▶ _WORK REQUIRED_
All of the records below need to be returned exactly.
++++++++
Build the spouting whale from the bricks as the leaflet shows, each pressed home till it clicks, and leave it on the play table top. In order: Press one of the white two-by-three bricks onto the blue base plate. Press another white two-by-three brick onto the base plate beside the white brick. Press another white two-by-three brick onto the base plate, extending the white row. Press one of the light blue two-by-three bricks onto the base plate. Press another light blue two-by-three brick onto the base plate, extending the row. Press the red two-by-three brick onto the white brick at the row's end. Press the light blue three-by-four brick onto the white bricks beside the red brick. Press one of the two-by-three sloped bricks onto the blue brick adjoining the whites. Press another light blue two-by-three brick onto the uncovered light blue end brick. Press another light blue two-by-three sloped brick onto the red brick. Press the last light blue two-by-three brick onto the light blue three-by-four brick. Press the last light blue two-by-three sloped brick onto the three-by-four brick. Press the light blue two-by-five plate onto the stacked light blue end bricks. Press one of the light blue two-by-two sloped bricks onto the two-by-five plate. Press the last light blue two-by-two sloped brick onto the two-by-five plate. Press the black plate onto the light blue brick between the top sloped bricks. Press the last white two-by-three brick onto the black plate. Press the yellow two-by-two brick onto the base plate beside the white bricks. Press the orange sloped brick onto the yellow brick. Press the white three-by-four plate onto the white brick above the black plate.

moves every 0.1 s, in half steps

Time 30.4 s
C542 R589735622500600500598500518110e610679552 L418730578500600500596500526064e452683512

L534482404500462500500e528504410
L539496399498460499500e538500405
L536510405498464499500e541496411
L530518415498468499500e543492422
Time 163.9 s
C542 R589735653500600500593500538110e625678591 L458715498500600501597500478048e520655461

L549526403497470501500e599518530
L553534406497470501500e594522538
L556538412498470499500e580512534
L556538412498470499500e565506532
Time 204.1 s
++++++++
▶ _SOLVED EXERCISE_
Build the spouting whale from the bricks as the leaflet shows, each pressed home till it clicks, and leave it on the play table top. In order: Press one of the white two-by-three bricks onto the blue base plate. Press another white two-by-three brick onto the base plate beside the white brick. Press another white two-by-three brick onto the base plate, extending the white row. Press one of the light blue two-by-three bricks onto the base plate. Press another light blue two-by-three brick onto the base plate, extending the row. Press the red two-by-three brick onto the white brick at the row's end. Press the light blue three-by-four brick onto the white bricks beside the red brick. Press one of the two-by-three sloped bricks onto the blue brick adjoining the whites. Press another light blue two-by-three brick onto the uncovered light blue end brick. Press another light blue two-by-three sloped brick onto the red brick. Press the last light blue two-by-three brick onto the light blue three-by-four brick. Press the last light blue two-by-three sloped brick onto the three-by-four brick. Press the light blue two-by-five plate onto the stacked light blue end bricks. Press one of the light blue two-by-two sloped bricks onto the two-by-five plate. Press the last light blue two-by-two sloped brick onto the two-by-five plate. Press the black plate onto the light blue brick between the top sloped bricks. Press the last white two-by-three brick onto the black plate. Press the yellow two-by-two brick onto the base plate beside the white bricks. Press the orange sloped brick onto the yellow brick. Press the white three-by-four plate onto the white brick above the black plate.

moves every 0.1 s, in half steps

Time 30.4 s
C542 R589735622500600500598500518110e610679552 L418730578500600500596500526064e452683512

L534482404500462500500e528504410
L539496399498460499500e538500405
L536510405498464499500e541496411
L530518415498468499500e543492422
Time 163.9 s
C542 R589735653500600500593500538110e625678591 L458715498500600501597500478048e520655461

L549526403497470501500e599518530
L553534406497470501500e594522538
L556538412498470499500e580512534
L556538412498470499500e565506532
Time 204.1 s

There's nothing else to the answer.